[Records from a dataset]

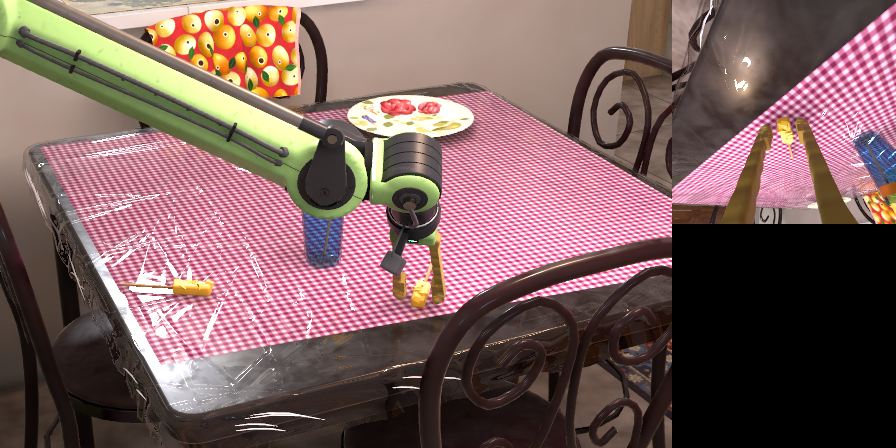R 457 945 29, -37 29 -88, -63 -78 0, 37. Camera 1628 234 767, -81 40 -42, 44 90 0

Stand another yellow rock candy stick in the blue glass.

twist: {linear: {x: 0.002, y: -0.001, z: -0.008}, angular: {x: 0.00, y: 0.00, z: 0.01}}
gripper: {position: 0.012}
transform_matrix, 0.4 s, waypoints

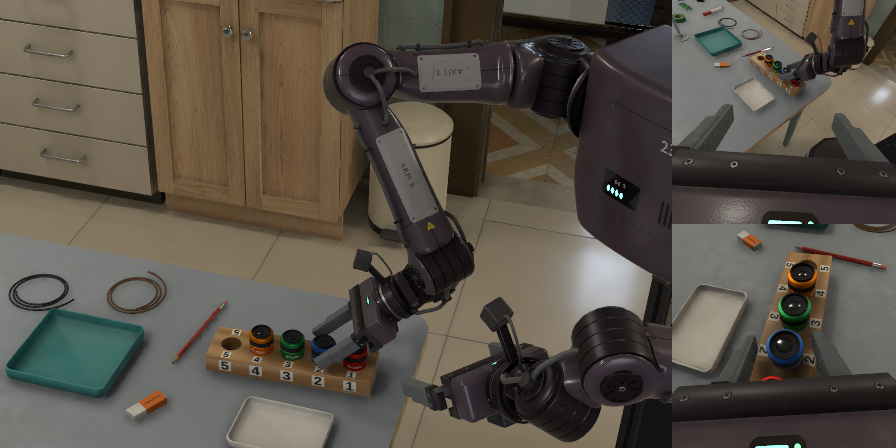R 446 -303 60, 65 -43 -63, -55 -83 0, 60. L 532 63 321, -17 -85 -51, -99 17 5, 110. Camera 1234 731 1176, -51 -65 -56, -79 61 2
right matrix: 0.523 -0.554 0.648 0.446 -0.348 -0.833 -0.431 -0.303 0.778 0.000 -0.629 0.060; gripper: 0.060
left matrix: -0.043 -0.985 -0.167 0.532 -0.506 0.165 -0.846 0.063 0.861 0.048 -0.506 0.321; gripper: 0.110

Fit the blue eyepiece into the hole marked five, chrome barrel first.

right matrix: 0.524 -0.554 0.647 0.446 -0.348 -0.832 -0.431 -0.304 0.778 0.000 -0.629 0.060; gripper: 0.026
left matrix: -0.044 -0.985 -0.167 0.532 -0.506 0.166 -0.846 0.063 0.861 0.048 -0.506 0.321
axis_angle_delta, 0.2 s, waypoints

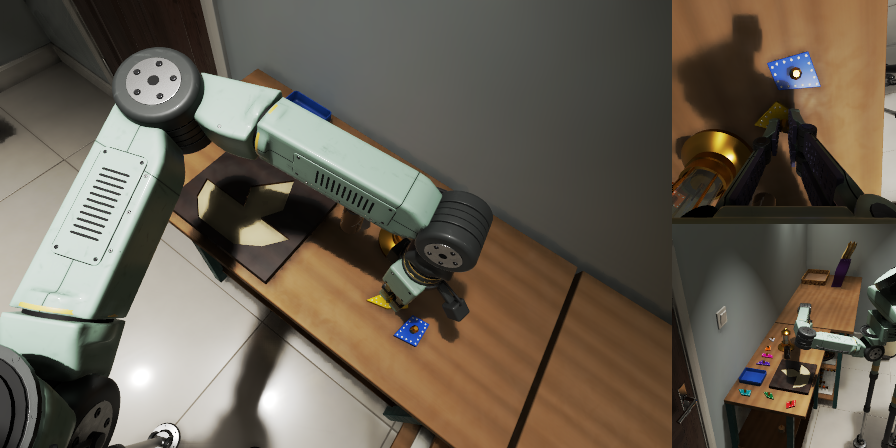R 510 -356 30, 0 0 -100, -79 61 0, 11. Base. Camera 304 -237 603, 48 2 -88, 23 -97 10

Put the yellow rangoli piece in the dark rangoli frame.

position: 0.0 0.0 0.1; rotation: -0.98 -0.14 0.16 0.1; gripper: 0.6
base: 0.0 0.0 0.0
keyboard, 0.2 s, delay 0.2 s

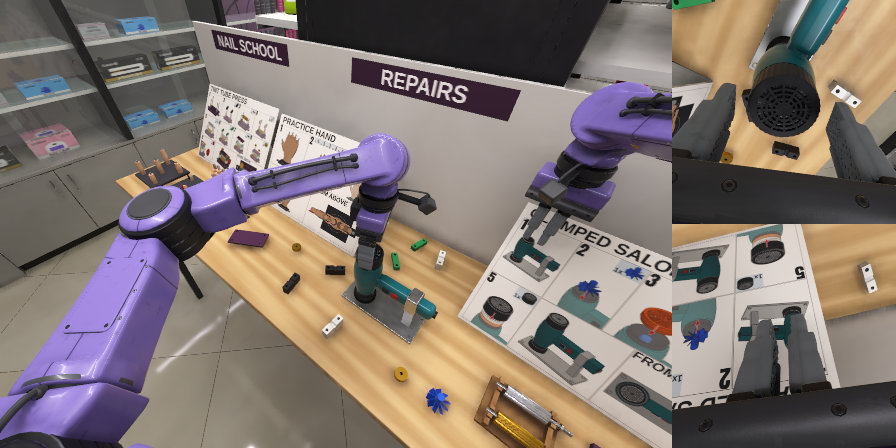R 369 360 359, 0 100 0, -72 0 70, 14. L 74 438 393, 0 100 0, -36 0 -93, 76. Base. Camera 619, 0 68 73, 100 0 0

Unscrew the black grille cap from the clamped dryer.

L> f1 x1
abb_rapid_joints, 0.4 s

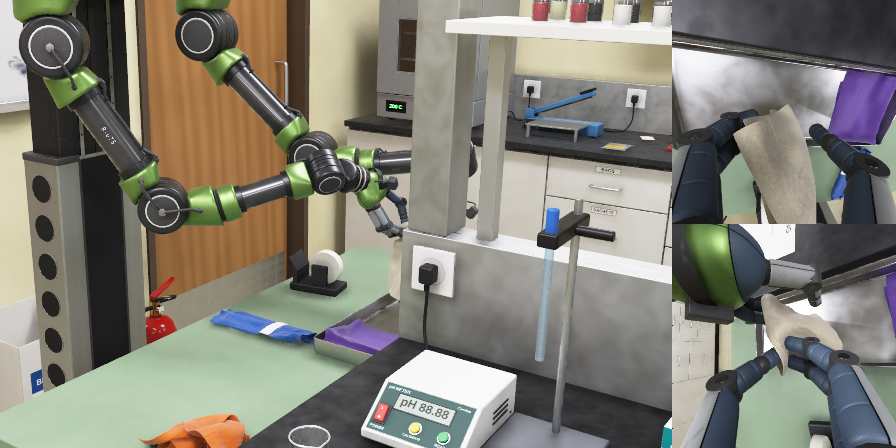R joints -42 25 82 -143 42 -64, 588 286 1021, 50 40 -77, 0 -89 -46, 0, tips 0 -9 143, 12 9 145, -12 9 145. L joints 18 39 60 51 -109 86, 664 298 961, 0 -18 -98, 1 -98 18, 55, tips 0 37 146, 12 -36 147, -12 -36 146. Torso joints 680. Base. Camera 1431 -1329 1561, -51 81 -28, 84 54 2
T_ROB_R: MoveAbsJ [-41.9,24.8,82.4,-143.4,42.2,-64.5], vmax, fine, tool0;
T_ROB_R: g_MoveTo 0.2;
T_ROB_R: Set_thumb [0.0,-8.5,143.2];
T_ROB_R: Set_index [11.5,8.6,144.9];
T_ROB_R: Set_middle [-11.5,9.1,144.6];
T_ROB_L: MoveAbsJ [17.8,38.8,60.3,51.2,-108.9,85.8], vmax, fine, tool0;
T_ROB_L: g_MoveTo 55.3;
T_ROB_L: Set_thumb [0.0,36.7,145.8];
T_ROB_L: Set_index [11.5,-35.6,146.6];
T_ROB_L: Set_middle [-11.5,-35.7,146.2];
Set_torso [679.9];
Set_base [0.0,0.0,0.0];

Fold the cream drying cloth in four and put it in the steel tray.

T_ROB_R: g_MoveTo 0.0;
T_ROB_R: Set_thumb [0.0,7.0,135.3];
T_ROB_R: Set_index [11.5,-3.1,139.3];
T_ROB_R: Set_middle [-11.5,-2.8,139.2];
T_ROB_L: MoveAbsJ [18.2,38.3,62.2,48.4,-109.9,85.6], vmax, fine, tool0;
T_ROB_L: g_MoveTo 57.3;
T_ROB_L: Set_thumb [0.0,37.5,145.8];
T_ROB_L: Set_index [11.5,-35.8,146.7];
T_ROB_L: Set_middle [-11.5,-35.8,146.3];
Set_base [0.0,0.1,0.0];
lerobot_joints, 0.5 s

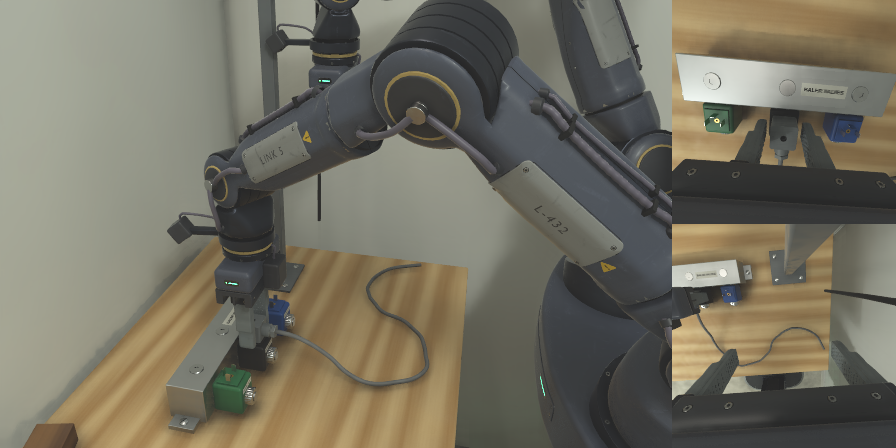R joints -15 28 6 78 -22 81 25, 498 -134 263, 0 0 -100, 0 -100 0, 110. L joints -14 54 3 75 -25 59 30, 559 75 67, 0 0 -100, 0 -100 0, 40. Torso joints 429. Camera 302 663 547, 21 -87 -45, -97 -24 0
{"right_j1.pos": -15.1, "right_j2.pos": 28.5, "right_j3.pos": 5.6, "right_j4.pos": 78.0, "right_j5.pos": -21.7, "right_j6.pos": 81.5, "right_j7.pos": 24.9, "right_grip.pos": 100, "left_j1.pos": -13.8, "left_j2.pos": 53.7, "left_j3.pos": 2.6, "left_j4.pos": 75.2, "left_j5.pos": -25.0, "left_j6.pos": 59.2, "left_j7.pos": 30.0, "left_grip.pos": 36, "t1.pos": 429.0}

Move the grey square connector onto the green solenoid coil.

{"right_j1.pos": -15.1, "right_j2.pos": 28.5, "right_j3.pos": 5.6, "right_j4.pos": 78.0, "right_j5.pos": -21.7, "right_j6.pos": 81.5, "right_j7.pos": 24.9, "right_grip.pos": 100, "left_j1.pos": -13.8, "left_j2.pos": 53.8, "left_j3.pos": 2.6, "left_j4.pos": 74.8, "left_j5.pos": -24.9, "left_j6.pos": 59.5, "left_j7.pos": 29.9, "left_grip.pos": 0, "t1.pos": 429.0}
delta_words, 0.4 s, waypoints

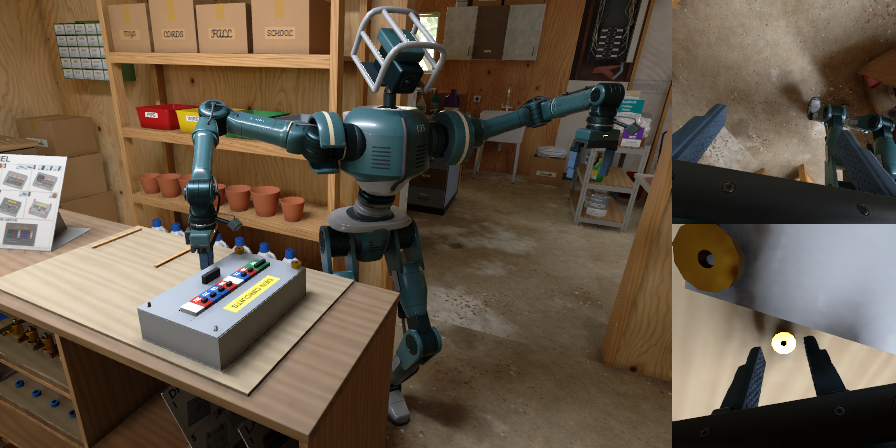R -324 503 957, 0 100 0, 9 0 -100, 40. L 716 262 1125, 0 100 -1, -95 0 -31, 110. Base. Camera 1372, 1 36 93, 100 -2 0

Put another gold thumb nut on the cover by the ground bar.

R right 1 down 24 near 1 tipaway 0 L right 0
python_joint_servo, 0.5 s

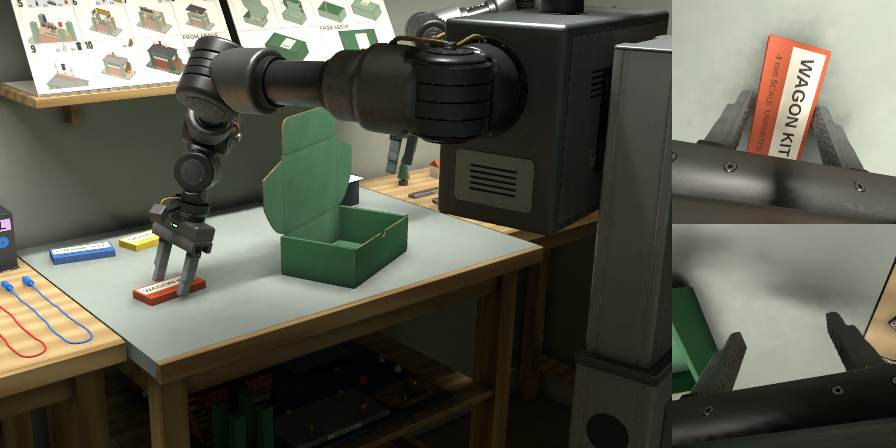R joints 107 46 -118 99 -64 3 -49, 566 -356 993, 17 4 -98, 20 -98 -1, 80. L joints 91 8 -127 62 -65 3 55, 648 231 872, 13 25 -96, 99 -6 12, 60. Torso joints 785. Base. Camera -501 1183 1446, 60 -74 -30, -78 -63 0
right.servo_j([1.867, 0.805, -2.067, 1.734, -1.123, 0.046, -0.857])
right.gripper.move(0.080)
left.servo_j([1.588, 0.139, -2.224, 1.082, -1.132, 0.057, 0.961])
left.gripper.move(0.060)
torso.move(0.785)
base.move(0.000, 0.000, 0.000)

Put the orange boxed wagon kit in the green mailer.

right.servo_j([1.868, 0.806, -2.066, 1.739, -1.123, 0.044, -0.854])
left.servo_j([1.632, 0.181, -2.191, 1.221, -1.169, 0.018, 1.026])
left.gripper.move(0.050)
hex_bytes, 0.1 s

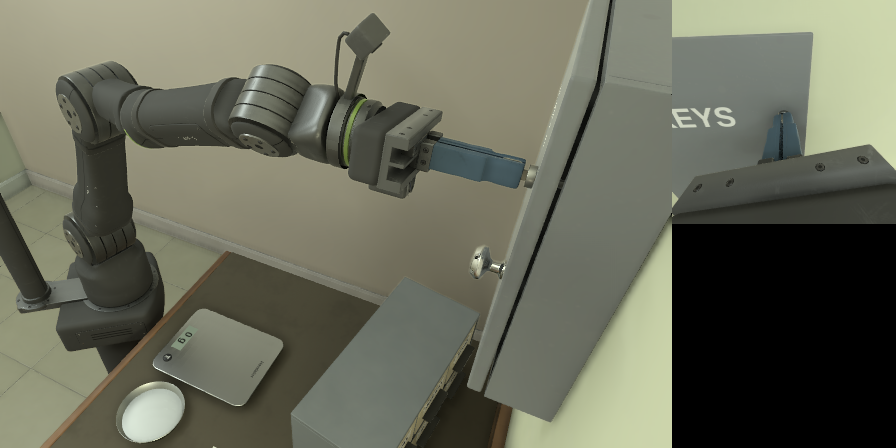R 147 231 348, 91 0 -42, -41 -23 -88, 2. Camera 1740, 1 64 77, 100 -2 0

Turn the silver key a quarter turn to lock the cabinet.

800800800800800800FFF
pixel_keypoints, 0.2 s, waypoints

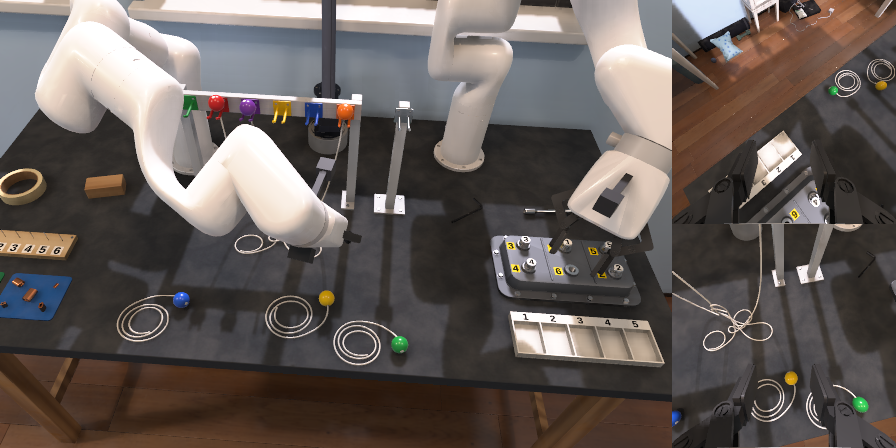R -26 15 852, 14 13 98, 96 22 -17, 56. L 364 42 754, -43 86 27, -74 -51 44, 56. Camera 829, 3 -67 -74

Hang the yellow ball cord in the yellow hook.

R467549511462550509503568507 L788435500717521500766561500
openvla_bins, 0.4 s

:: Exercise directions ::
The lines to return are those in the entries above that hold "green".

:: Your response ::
Move the grey square connector onto the green solenoid coil.
Put the orange boxed wagon kit in the green mailer.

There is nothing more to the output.